Energy is a resource. Its rate of use is power. Both impose bounds to efficient operation. An application (in most cases) has a base level energy consumption budget. The full set of operations requires a minimum amount of energy. Additional energy will be required depending on data movement, speculative execution, runtime and operating system support mechanisms, and additional work for fault tolerance and security. A last contribution to the energy consumption is choice of processor core rate modulated by variable clock rate, voltage, or other perturbation. This is of value for such techniques as “sprinting” for attacking Amdahl effects.

The tradeoff between energy and power is performance and requires advanced dynamic methods of applying work demand to physical resources. Energy, like time, is a resource that needs to be managed. The number of pJ/nsec is a measure of power while ops/nsec is performance. The tradeoff therefore is performance versus power. But the energy usage varies continuously as the computation workflow varies according to the program requirement and the balance of the machine. ParalleX incorporates a means of managing energy without imposing the policies to be employed.
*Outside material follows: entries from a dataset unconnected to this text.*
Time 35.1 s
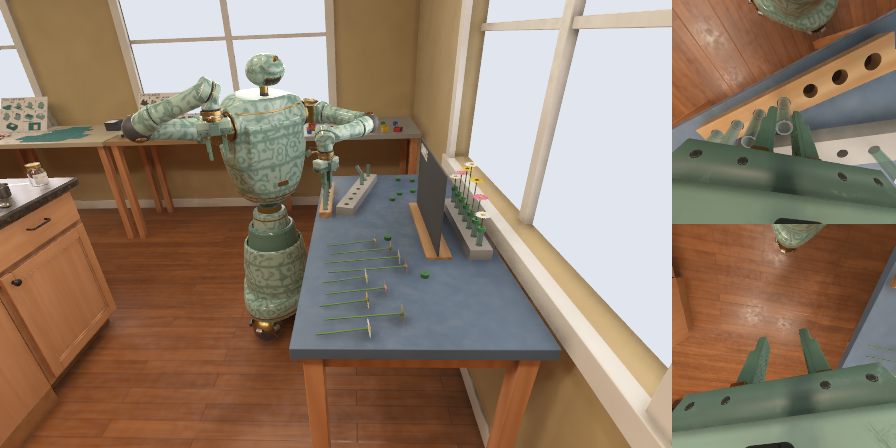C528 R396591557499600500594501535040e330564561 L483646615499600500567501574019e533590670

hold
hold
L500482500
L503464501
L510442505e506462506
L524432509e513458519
As part of the ParalleX structure, there is a set of interfaces that provide a source of operational state measurements and means of controlling key operational parameters. For each locality,

ParalleX assumes it has access to monitoring mechanisms for:

 executing threads,

 local memory access,

 remote data movement, and

 ancillary control actions.

It also has measures of energy requirements for each class of operation to provide estimates of power and energy consumption as well as overall power usage on a coarser gain for correlation and calibration. For control purposes ParalleX assumes the ability to modulate key operational parameters including:

 voltage rails,

 clock rate for processor cores,

 bit rate for communication channels,

 resource module on or off (active/quiescent), and others

With these, ParalleX includes interface protocols for policy procedures to be incorporated for optimizing power consumption according to user requirements.